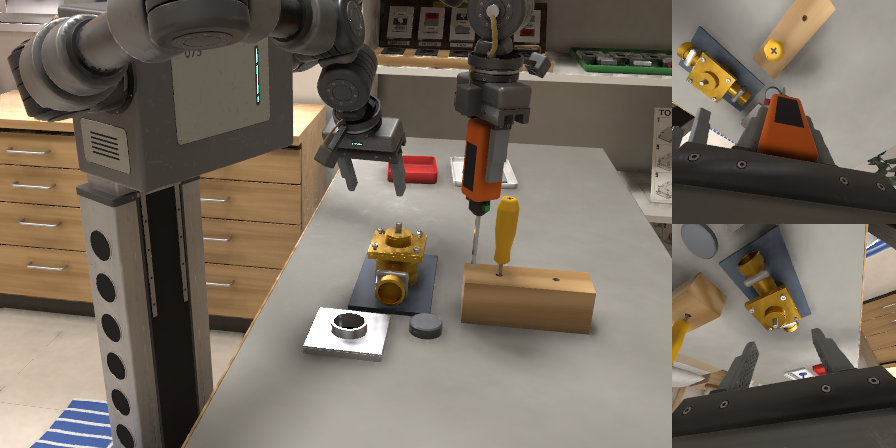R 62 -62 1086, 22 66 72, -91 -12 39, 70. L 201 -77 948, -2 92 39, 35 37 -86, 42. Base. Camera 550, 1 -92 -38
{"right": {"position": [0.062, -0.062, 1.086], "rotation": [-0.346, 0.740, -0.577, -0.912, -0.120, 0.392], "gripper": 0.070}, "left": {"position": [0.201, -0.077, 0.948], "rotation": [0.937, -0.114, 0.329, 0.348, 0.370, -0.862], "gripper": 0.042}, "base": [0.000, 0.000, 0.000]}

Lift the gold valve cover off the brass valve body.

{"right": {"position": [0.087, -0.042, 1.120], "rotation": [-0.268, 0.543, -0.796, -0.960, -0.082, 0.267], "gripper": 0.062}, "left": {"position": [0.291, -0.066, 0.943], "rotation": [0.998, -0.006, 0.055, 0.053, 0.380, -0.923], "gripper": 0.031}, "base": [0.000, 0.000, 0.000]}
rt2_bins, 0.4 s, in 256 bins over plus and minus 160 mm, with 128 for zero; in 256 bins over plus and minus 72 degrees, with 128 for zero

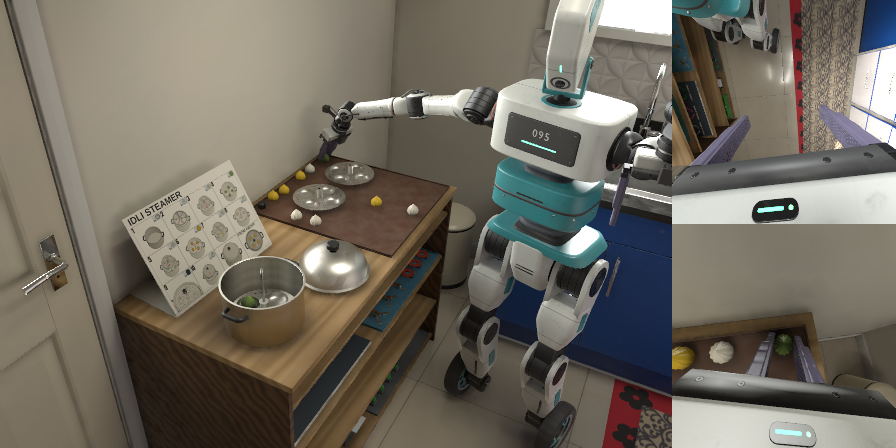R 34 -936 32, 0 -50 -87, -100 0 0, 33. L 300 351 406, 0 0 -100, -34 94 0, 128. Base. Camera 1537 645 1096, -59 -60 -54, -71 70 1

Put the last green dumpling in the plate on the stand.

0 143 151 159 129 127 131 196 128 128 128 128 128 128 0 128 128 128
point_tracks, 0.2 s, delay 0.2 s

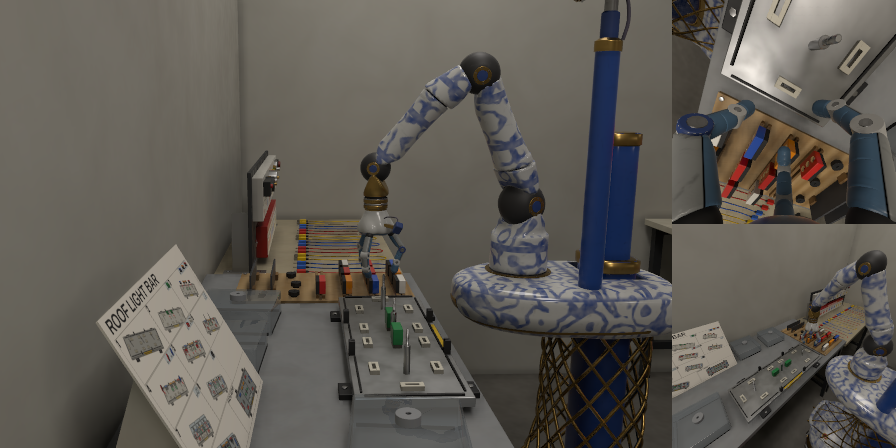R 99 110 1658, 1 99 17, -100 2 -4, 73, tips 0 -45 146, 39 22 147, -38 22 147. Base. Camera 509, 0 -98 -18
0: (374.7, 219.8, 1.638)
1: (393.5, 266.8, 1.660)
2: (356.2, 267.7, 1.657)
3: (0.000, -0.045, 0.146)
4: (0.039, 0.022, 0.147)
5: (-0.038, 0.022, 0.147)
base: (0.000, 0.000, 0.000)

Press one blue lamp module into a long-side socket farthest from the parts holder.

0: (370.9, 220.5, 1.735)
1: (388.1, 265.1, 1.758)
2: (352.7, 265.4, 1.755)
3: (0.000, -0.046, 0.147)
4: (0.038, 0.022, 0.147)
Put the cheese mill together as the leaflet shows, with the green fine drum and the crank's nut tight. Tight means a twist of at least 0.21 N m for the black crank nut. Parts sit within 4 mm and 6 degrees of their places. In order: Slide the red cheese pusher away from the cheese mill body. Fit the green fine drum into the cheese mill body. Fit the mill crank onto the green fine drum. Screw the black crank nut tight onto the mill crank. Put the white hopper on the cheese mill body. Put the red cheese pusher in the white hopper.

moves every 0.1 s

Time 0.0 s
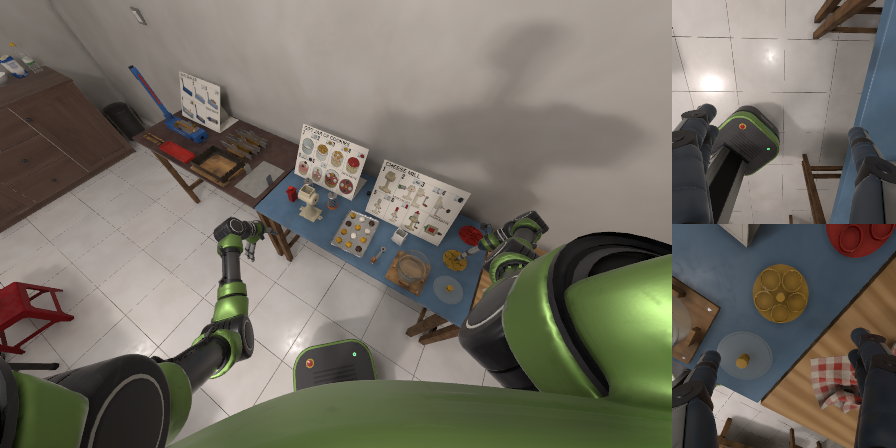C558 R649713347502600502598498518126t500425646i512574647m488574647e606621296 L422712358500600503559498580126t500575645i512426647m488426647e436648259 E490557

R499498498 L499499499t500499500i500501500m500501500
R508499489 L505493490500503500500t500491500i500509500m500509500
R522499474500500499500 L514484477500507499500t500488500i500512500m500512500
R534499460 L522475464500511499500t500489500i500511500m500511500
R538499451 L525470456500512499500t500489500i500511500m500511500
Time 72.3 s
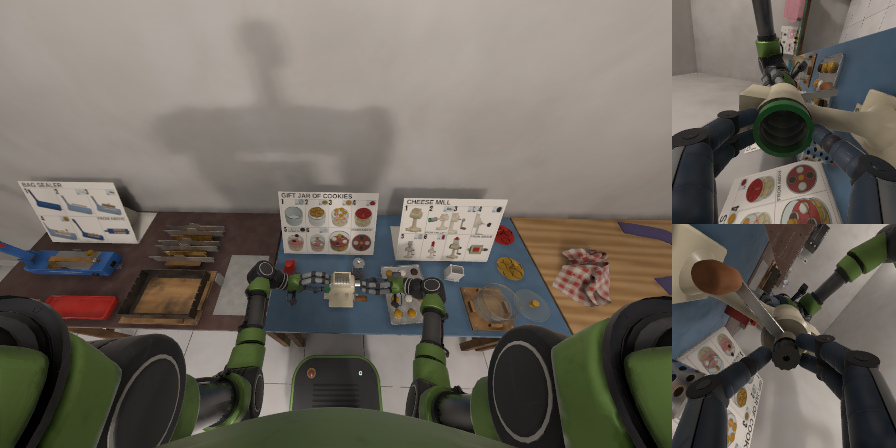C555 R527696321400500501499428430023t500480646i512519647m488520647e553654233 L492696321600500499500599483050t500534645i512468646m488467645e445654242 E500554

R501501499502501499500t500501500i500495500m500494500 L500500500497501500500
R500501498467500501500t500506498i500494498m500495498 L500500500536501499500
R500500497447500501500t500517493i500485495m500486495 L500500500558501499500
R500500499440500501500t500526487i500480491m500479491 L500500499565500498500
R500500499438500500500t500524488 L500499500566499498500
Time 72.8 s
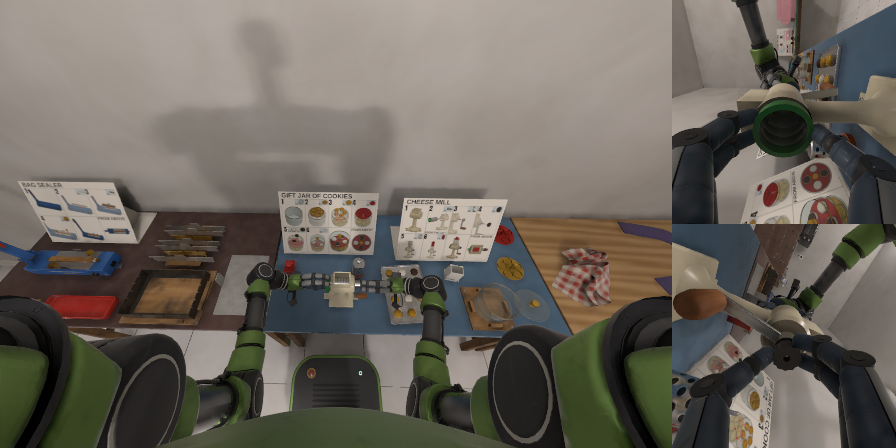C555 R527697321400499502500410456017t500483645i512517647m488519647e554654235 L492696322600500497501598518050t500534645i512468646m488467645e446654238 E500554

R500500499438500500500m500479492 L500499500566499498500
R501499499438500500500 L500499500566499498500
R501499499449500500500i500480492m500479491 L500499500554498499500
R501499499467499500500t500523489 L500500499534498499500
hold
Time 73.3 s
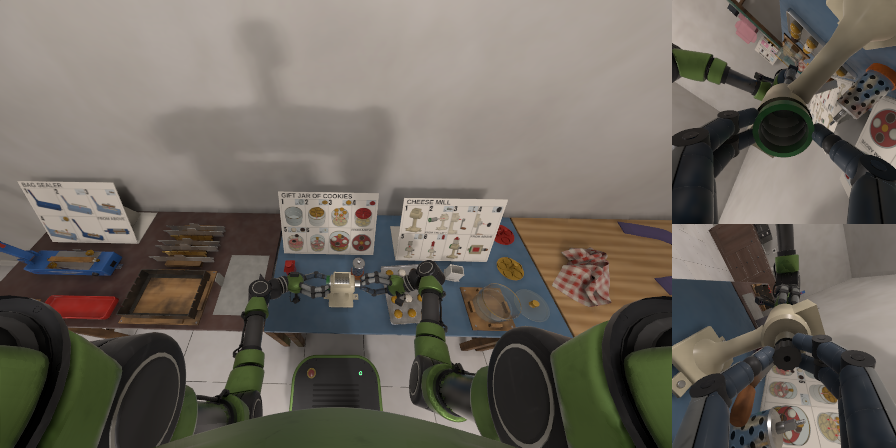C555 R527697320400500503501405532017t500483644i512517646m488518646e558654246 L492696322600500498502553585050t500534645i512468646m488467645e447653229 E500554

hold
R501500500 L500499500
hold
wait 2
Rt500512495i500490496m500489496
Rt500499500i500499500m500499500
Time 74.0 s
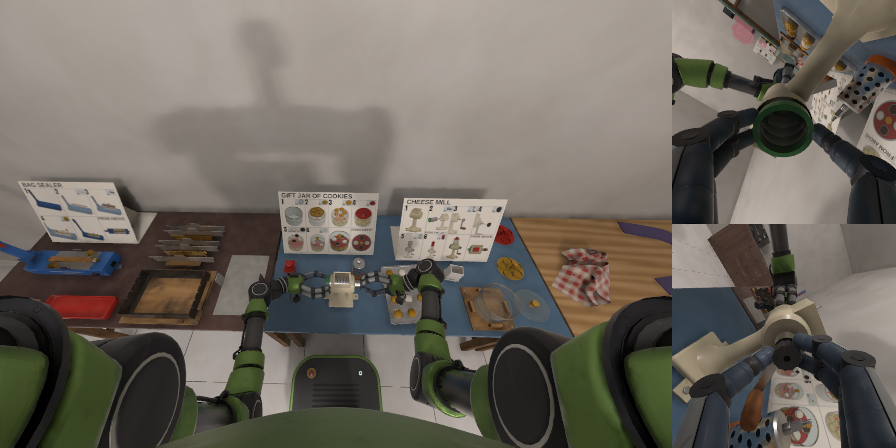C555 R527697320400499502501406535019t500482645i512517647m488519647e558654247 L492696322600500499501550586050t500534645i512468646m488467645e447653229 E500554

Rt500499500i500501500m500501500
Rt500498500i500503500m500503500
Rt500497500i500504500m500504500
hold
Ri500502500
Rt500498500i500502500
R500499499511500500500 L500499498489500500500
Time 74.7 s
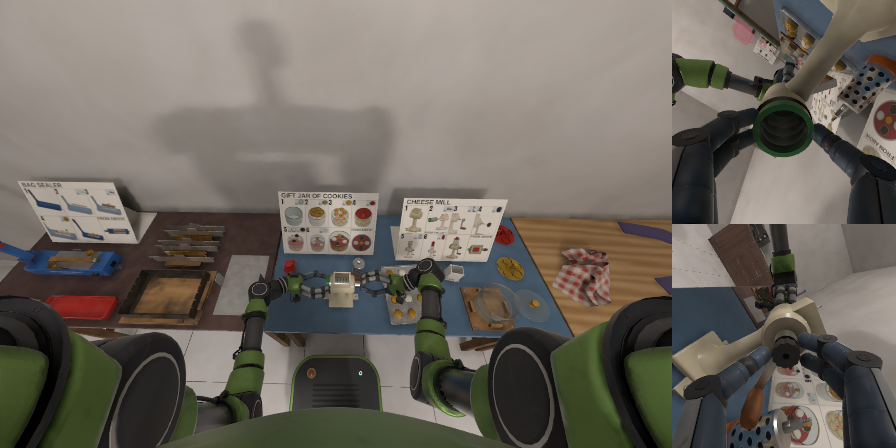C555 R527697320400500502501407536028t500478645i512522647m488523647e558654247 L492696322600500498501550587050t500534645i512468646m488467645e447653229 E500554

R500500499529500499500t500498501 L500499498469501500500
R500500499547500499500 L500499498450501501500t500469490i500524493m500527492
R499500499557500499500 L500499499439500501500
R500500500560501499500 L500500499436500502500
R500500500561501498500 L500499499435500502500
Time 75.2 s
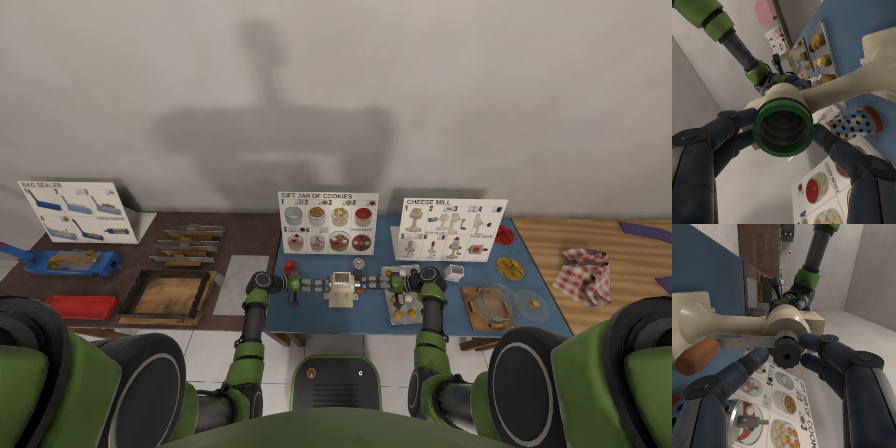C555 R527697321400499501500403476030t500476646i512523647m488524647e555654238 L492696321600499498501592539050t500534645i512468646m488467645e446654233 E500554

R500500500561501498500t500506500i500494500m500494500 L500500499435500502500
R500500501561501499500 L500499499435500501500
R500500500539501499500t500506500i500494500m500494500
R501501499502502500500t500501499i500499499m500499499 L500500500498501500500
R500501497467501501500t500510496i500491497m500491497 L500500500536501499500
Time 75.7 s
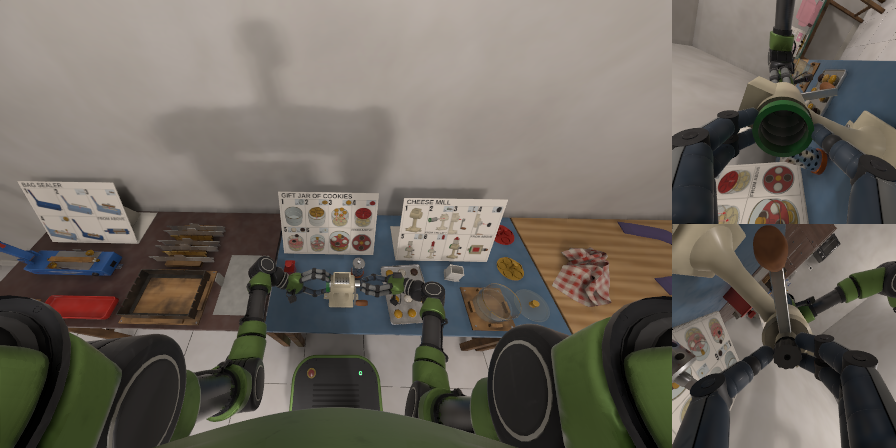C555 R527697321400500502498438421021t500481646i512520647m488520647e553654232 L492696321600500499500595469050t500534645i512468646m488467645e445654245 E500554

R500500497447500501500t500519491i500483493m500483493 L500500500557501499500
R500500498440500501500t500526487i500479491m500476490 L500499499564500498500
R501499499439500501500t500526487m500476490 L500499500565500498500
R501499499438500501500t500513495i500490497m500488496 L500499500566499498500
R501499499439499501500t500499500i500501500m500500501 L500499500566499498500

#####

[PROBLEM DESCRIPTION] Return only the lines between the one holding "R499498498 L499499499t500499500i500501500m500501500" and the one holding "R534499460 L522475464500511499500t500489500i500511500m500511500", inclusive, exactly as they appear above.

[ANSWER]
R499498498 L499499499t500499500i500501500m500501500
R508499489 L505493490500503500500t500491500i500509500m500509500
R522499474500500499500 L514484477500507499500t500488500i500512500m500512500
R534499460 L522475464500511499500t500489500i500511500m500511500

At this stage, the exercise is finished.